Menurutnya, jika injeksi dana dari Danantara benar-benar terealisasi dan kondisi pasar global mulai mereda, ada peluang untuk terjadinya technical rebound ke atas level 8.000 dalam jangka pendek.
Namun, selama volatilitas global masih tinggi dan belum ada respons kebijakan yang konkret dari The Fed maupun pemerintah China, IHSG masih berpotensi mengalami fluktuasi tajam dengan kecenderungan defensif pada saham-saham yang memiliki fundamental kuat dan likuiditas tinggi.
Dari sisi korporasi domestik, pasar juga tengah menantikan rilis kinerja emiten untuk kuartal III/2025, yang diperkirakan akan dimulai pada pekan depan hingga akhir Oktober 2025.
“Earnings-driven atau cerita revenue akan jadi driver market ke depan,” pungkas Liza.
Menimbang tingginya volatilitas di pasar dalam jangka pendek dan menengah, Kiwoom Sekuritas tetap mempertahankan target IHSG akhir tahun di rentang 7.800-8.000.

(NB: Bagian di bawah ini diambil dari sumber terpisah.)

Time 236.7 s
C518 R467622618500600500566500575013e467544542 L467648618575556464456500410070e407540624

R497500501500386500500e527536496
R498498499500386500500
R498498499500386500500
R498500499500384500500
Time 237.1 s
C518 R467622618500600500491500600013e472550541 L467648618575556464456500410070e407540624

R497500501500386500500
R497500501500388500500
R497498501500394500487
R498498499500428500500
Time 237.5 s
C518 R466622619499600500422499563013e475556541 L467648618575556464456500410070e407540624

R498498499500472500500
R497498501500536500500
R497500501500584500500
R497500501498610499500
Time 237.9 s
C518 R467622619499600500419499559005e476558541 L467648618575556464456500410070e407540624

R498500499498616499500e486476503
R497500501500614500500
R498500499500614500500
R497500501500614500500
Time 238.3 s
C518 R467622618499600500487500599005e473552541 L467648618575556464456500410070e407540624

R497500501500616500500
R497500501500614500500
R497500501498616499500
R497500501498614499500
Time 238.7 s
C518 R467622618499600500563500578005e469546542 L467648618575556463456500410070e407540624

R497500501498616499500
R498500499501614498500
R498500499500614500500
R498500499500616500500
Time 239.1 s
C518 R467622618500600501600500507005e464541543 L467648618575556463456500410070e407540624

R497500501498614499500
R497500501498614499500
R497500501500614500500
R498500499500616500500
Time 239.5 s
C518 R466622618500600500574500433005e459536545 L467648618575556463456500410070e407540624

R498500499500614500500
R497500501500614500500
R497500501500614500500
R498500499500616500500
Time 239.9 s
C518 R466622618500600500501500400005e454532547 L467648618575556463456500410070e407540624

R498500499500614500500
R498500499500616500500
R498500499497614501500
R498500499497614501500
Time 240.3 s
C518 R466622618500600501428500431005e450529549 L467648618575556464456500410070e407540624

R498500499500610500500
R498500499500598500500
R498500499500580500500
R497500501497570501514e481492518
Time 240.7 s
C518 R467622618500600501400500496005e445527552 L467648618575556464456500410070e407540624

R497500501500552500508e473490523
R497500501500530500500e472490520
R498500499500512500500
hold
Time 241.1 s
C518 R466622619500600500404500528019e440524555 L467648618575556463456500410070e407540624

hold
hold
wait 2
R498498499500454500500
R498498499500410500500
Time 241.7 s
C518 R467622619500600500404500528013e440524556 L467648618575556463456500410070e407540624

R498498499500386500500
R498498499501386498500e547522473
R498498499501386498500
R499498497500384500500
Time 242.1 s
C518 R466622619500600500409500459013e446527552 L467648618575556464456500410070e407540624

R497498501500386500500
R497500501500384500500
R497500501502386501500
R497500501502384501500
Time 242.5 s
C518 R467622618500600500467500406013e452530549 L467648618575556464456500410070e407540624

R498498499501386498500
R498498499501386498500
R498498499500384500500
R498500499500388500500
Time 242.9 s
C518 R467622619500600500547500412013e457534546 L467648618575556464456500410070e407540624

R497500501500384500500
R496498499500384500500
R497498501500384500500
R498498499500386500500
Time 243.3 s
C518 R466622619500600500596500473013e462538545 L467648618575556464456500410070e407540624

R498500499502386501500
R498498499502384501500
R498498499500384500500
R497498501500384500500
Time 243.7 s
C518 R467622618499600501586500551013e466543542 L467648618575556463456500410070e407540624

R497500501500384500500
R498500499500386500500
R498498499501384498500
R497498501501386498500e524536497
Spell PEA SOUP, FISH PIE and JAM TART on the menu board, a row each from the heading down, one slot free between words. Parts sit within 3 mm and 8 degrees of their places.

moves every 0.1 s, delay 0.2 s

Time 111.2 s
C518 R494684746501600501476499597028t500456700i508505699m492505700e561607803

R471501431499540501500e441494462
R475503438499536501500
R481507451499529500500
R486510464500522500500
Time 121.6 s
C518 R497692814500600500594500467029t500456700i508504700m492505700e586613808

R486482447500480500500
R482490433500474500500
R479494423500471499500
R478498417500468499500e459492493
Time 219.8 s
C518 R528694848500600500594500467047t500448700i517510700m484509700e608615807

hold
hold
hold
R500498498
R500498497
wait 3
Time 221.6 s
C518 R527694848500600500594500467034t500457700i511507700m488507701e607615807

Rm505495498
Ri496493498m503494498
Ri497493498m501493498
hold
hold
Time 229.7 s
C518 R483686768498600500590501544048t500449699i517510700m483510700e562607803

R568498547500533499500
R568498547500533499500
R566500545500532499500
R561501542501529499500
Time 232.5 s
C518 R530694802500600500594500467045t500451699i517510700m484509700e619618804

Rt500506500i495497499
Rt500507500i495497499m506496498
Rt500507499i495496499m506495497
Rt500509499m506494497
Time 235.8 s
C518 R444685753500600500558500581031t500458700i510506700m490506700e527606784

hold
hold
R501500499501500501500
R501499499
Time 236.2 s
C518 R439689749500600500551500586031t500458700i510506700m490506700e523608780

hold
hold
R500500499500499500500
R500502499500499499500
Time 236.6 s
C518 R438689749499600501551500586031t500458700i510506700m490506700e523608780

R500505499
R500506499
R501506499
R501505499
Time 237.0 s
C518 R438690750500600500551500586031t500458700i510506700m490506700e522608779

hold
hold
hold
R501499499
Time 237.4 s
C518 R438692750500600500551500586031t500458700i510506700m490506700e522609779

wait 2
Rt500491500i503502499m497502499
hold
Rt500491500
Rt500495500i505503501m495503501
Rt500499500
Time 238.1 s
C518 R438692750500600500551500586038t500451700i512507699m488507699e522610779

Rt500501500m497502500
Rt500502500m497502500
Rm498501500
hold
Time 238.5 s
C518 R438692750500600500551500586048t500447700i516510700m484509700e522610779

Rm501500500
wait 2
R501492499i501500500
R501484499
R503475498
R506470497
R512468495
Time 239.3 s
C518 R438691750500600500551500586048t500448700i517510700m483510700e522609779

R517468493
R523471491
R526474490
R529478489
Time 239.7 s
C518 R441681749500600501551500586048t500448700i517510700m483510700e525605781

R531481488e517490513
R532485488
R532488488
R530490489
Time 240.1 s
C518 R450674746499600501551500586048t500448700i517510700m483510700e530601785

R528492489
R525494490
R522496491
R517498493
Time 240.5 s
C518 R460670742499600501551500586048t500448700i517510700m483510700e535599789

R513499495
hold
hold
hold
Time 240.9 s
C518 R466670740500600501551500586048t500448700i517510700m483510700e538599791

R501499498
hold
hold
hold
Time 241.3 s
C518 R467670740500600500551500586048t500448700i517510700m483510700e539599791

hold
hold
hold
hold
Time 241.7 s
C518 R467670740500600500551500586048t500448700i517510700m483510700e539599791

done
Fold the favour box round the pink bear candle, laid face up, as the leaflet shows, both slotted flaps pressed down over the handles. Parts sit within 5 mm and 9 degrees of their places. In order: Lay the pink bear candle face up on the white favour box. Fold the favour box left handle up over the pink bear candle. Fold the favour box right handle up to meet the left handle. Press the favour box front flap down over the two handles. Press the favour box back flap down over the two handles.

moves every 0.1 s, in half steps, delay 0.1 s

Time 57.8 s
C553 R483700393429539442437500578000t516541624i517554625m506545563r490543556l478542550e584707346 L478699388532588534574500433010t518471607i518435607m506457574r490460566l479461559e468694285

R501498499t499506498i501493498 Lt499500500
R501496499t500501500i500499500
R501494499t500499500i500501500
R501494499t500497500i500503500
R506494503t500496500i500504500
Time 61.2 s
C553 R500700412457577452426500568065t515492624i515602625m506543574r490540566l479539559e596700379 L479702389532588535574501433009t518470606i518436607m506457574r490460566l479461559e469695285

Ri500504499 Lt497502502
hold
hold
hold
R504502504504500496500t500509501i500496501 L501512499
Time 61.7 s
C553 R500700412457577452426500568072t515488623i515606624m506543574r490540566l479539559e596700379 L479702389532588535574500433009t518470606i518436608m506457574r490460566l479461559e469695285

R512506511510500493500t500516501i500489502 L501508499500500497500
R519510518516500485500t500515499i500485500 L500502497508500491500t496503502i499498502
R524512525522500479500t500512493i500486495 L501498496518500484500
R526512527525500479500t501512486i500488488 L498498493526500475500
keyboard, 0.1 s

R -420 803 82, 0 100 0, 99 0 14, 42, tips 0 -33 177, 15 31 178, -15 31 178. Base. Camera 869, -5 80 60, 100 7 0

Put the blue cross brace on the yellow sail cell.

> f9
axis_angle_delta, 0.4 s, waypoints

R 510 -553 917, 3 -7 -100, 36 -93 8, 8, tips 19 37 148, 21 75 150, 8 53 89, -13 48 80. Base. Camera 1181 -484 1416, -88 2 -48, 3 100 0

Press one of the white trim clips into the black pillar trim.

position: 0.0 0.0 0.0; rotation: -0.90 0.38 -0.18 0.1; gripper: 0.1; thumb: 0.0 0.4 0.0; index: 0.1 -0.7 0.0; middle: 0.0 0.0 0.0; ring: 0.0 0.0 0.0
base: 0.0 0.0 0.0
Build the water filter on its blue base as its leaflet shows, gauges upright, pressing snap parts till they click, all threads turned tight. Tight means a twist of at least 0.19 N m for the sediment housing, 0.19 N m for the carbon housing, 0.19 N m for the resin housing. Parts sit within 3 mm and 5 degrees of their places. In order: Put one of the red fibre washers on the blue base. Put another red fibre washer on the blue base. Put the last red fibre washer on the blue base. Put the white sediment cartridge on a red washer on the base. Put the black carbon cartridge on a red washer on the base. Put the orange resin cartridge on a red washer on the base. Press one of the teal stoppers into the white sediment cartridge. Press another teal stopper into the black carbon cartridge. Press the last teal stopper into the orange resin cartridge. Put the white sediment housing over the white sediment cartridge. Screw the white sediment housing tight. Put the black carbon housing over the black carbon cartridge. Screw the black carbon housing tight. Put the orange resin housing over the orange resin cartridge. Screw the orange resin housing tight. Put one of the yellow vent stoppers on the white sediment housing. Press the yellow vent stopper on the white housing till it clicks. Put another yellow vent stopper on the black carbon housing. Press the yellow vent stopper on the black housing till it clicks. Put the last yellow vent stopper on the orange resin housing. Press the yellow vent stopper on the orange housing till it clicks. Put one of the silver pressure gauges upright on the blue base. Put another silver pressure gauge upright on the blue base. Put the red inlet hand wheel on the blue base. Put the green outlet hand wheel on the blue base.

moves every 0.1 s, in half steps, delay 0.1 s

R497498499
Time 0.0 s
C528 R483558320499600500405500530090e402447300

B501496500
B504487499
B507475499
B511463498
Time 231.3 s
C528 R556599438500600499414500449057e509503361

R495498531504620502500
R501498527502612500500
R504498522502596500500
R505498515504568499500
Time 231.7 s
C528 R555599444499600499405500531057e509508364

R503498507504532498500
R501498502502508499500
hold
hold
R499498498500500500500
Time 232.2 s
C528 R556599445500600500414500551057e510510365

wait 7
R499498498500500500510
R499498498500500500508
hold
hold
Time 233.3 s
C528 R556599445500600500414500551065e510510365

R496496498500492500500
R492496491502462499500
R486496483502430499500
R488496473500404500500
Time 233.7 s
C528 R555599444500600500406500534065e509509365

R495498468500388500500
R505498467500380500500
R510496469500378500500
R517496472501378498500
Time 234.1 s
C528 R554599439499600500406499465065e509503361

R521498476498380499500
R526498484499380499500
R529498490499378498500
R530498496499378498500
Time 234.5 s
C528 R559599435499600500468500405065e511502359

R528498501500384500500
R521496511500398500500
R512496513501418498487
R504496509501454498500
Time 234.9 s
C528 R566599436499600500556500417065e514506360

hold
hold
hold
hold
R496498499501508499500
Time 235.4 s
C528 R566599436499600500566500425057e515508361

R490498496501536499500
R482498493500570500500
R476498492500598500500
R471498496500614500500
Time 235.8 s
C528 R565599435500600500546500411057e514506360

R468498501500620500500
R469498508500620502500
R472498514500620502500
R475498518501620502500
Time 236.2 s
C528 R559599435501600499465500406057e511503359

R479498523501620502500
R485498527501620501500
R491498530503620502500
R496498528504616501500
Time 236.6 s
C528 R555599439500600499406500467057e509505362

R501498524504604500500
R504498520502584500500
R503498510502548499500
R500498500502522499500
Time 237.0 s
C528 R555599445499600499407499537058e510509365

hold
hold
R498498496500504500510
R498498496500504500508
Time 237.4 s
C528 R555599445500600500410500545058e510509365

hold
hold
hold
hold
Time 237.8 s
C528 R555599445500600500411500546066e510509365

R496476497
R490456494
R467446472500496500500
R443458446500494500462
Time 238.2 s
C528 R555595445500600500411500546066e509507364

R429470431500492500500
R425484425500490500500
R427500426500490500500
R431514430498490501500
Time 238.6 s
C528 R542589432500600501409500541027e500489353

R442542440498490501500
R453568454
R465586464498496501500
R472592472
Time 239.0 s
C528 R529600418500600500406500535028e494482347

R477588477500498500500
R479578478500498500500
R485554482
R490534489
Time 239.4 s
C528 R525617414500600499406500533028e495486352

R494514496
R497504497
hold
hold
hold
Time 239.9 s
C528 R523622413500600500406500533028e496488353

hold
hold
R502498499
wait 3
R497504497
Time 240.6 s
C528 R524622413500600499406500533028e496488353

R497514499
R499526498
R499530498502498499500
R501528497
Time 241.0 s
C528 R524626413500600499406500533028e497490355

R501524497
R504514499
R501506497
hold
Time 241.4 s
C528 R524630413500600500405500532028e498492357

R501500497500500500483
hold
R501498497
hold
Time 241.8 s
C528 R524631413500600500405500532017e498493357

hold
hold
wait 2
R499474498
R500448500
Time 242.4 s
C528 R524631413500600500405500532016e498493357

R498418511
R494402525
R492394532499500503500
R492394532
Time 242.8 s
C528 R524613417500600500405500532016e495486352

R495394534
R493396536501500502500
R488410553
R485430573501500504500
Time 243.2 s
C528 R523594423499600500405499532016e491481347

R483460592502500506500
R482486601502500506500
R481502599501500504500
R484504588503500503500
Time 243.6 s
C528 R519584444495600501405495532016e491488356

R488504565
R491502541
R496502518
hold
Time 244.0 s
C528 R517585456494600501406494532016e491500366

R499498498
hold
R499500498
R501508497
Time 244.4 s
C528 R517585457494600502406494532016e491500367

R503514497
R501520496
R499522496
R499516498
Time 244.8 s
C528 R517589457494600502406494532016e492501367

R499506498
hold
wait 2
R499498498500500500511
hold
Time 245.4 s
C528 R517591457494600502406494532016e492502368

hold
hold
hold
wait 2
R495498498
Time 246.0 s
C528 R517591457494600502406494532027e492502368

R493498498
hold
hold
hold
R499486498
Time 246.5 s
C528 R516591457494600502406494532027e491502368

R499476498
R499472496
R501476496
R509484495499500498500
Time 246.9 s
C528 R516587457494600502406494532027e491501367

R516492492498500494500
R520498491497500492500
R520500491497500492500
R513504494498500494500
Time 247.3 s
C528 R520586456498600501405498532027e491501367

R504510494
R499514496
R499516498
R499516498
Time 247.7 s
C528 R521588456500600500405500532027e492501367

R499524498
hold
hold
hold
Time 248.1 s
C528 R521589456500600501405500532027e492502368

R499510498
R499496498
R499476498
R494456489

Sementara itu, Pengamat Pasar Modal Indonesia, Reydi Octa, menilai bahwa pelemahan IHSG saat ini masih tergolong wajar. Setelah saham-saham konglomerasi mengalami koreksi, investor akan mulai beralih fokus pada saham-saham yang memiliki fundamental yang solid.
“Saham-saham bluechip yang selama ini menjadi penggerak utama IHSG berpotensi menjadi tujuan rotasi selanjutnya. Arus modal masuk asing (inflow) tetap akan menjadi target yang dinantikan oleh investor untuk menggerakkan saham-saham bluechip di IHSG,” kata Reydi kepada Bisnis pada Jumat (17/10/2025).
Disclaimer: berita ini tidak bertujuan mengajak membeli atau menjual saham. Keputusan investasi sepenuhnya ada di tangan pembaca. Bisnis.com tidak bertanggung jawab terhadap segala kerugian maupun keuntungan yang timbul dari keputusan investasi pembaca.